On 14/6/11 4:20 PM, Albert Vilella wrote:
>
> Right now there is no way of ignoring the intel graphics driver other
> than directly from the BIOS, and only in certain models, but with the
> optimus bumblebee you *are* using nvidia hardware *and* nvidia drivers
> for all the applications you call with optirun. There is a penalty in
> using VirtualGL routing, but other than that, it does use the nvidia
> drivers, that are on-par with the Windows drivers in performance.
>
> It would be useful if you could run this on Windows and Linux
> bumblebee to check the performance difference:
I tried to make this work, but I'm encountering a problem unrelated to
bumblebee.
I know this may be the wrong thread to ask, but maybe people already
solved it.

First step is to make the Intel driver work with Xorg and have a working
LCD display.
(without yest starting the second Xorg for the nVidia card).

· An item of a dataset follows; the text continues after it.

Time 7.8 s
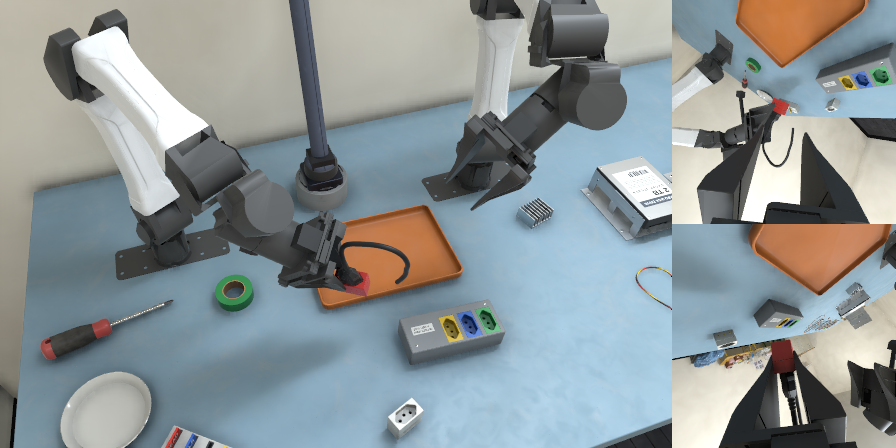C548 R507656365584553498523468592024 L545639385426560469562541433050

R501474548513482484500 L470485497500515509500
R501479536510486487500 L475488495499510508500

This goes wrong. The LCD gets corrupted during boot, even before Xorg is
started.
(In fact, I disabled Xorg for the moment, by going to runlevel 3 instead
of 5).

It seems to happen late in the boot, I think at the moment i915 kicks in
and does the modesetting.
The LCD goes into a strange state, three-quarters of it is black, and
the right-hand quarter is
alternating white and black lines. The image is steady.

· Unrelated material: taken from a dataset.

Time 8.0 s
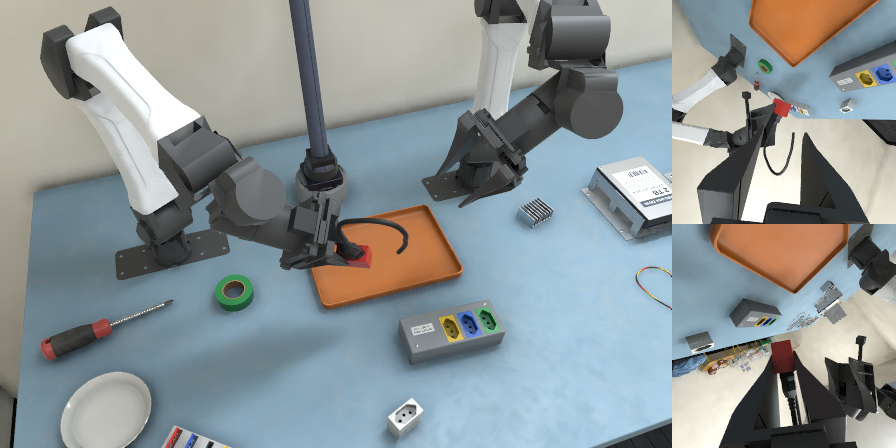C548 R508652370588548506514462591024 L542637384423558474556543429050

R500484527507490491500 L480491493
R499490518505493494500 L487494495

"underneath" everything works, the boot completes, and I can even start
Xorg  with the intel driver.
Its just that the actual displayed image remains bad. It does not even
'blink' when Xorg starts.
If I disable modesetting altogether (kernel command-line arg nomodeset)
the corruption is gone,
but the intel xorg driver refuses to work. I think I read somewhere that
on later versions (which I must use,
having a Sandybrdige graphics hardware), kernel-mode-setting is a
requirement for it to work.
Again, this is a Dell Latitude E6420.
Anyone encountering a similar problem?